Over the past three or more years I have learned to say "thanks," and queue up in lines. As a matter of fact, when I go back there I have a hard time competing in lines. Plus, my accent has changed as well, and some people even take me for a Taiwanese.
Zeng Yuting, Shih Hsin University Greater Chinese Student Union head, from Guangzhou, Fujien Province:
Just live the life you like
The Greater Chinese Student Union at Shih Hsin University has a lot of students from Hong Kong and Macau. A lot of them are somewhat alienated from mainland students or have a chip on their shoulder about mainlanders – giving off a derisive air especially when they hear the telltale harsher standard Mandarin accent.
Since I speak Cantonese, I thought if I were head of the Greater Chinese Student Union, I would be able to communicate freely with them, as well as bridge the distance between overseas Chinese students from Malaysia, Hong Kong and Macau, and those from the mainland proper.
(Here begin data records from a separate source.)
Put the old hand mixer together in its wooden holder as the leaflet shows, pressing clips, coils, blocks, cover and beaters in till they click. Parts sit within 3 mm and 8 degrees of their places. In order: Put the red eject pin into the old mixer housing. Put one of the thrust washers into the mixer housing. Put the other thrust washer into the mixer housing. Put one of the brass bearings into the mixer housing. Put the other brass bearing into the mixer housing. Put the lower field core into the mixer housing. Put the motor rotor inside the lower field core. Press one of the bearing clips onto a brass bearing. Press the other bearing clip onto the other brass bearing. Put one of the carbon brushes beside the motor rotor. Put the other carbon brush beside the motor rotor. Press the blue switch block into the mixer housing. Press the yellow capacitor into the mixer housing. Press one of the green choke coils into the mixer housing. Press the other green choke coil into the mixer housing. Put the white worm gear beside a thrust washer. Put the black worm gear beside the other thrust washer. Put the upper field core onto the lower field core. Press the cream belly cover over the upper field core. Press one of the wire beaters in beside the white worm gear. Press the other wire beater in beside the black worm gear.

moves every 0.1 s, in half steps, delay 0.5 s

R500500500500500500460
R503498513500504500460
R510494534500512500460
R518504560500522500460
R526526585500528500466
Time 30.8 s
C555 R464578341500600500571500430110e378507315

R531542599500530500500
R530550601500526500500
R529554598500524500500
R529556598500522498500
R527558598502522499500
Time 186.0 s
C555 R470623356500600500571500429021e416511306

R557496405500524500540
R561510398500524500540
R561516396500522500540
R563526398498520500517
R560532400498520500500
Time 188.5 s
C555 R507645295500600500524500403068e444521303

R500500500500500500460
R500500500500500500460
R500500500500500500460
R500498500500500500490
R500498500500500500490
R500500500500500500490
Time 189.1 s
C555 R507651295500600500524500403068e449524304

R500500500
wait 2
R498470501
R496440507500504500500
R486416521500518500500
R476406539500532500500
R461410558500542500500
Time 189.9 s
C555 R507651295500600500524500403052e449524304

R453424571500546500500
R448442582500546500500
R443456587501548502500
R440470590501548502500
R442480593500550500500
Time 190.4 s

Taiwanese campuses are populated nearly exclusively by ethnic Chinese, and are not "international" the way I'd imagined – as they are in Hong Kong, with people of all ethnicities studying together. To me that's what international means.
If I were to compare students from Taiwan and across the strait I would say that Taiwanese students know how to dress, while Chinese students bear down and study hard. But mainland students are better equipped competitively, whilst Taiwanese students have fairly pedestrian ideals.
For instance, a Taiwanese student might say they want to own a café and live the "cultured youth" lifestyle. Meanwhile, their Chinese counterparts without exception want to make a lot of money, and from a young age will voice big aspirations such as 'When I grow up I want to be a scientist.'
However, my dream is also to be a café proprietress. I guess that's the sort of influence Taiwan's lifestyle has had on me – causing me to come around to feeling that it's best to just live the life you want to live.
Cai Boyi, Tamkang University Senior from Lanzuo, Gansu Province:
Taiwan is still an isolated island
My generation was heavily influenced by Taiwanese popular culture from a young age. We liked Jay Chou in elementary school, and started listening to May Day in junior high. So somewhere within our character is the idealistic spirit, as well as the sense of humor, instilled by May Day.
I was born in Lanzhou, in Gansu province, and moved in a very large triangular pattern around to Guangzhou and Zhejiang province, so I'm used to change. Since coming to live in Taiwan, while I never took such a fanciful view, a lot of my compatriots have had their dreams shattered here.
Even though Chinese is spoken on both sides of the strait and we share a language in common, the gaps in ways of thinking and values between the two sides are actually quite huge. My Taiwanese classmates are mostly concerned about what to eat, where to go to have a good time, and what makes them laugh.
I wrote a piece called "The Isolated Island and the Towering Wall" about this. We have no choice when it comes to China's towering wall, as it has been erected by the state machine. Yet one can still think of ways to get around or over that wall. But for Taiwan and its state as an isolated island, you can chose for yourself if you want to be isolated from information.
Over the three years that I've been here in Taiwan, more and more students are paying more attention what is going on in society, yet I still often feel that Taiwan is still very much an island in isolation.